Library Imports
from pyspark.sql import SparkSession
from pyspark.sql import types as T
from pyspark.sql import functions as F
from datetime import datetime
from decimal import Decimal
Template
spark = (
    SparkSession.builder
    .master("local")
    .appName("Section 2.1 - Looking at Your Data")
    .config("spark.some.config.option", "some-value")
    .getOrCreate()
)
sc = spark.sparkContext
import os
data_path = "/data/pets.csv"
base_path = os.path.dirname(os.getcwd())
path = base_path + data_path
pets = spark.read.csv(path, header=True)
pets.toPandas()
| id | breed_id | nickname | birthday | age | color | |
|---|---|---|---|---|---|---|
| 0 | 1 | 1 | King | 2014-11-22 12:30:31 | 5 | brown | 
| 1 | 2 | 3 | Argus | 2016-11-22 10:05:10 | 10 | None | 
| 2 | 3 | 1 | Chewie | 2016-11-22 10:05:10 | 15 | None | 
Looking at Your Data
Spark is lazily evaluated. To look at your data you must perform a take operation to trigger your transformations to be evaluated. There are a couple of ways to perform a take operation that we'll go through here, and their performance.
For example, the toPandas() is a take operation which you've already seen in many places.
Option 1 - collect()
pets.collect()
[Row(id=u'1', breed_id=u'1', nickname=u'King', birthday=u'2014-11-22 12:30:31', age=u'5', color=u'brown'),
 Row(id=u'2', breed_id=u'3', nickname=u'Argus', birthday=u'2016-11-22 10:05:10', age=u'10', color=None),
 Row(id=u'3', breed_id=u'1', nickname=u'Chewie', birthday=u'2016-11-22 10:05:10', age=u'15', color=None)]
What Happened?
When you call collect on a dataframe, it will trigger a take operation, bring all the data to the driver node and then return all rows as a lists of Row objects.
Note
This should not be advised unless you have to look at all the rows of your dataset, you should usually sample a subset of the data. This call will execution all of the transformations that you have specified on all the data.

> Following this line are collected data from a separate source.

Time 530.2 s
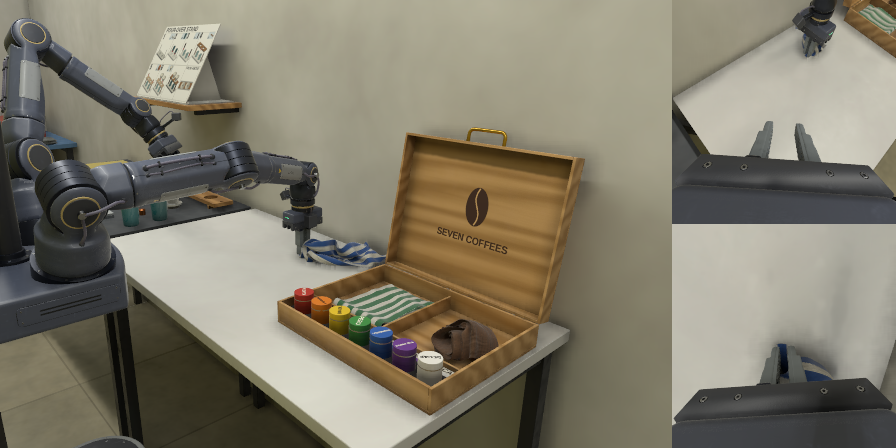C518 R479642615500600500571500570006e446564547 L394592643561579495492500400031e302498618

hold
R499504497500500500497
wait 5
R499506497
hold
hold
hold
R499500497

Option 2 - head()/take()/first()
pets.head(n=1)
[Row(id=u'1', breed_id=u'1', nickname=u'King', birthday=u'2014-11-22 12:30:31', age=u'5', color=u'brown')]
What Happened?
When you call head(n) on a dataframe, it will trigger a take operation and return the first n rows of the result dataset. The different operations will return different number of rows.
Note
- If the data is unsorted, spark will perform the all the transformations on a selected amount of partitions until the number of rows are satified. This is much optimal based on how much and large your dataset is.
- If the data is sorted, spark will perform the same as a collectand performallof thetransformationsonallof the data.
By sorted we mean, if any sort of "sorting of the data" is done during the transformations, such as sort(), orderBy(), etc.
Option 3 - toPandas()
pets.toPandas()
| id | breed_id | nickname | birthday | age | color | |
|---|---|---|---|---|---|---|
| 0 | 1 | 1 | King | 2014-11-22 12:30:31 | 5 | brown | 
| 1 | 2 | 3 | Argus | 2016-11-22 10:05:10 | 10 | None | 
| 2 | 3 | 1 | Chewie | 2016-11-22 10:05:10 | 15 | None | 
What Happened?
When you call a toPandas() on a dataframe, it will trigger a take operation and return all of the rows.
This is as performant as the collect() function, but the most readible in my opinion.
Option 4 - show()
pets.show()
+---+--------+--------+-------------------+---+-----+
| id|breed_id|nickname|           birthday|age|color|
+---+--------+--------+-------------------+---+-----+
|  1|       1|    King|2014-11-22 12:30:31|  5|brown|
|  2|       3|   Argus|2016-11-22 10:05:10| 10| null|
|  3|       1|  Chewie|2016-11-22 10:05:10| 15| null|
+---+--------+--------+-------------------+---+-----+
What Happened?
When you call a show() on a dataframe, it will trigger a take operation return up to 20 rows.
This is as performant as the head() function and more readible. (I still perfer toPandas() 😀).
Summary
- We learnt about various functions that allow you to look at your data.
- Some functions are less performant than others based on if the resultant data is sorted or not.
- Try to refrain from looking at all the data, unless you are required to.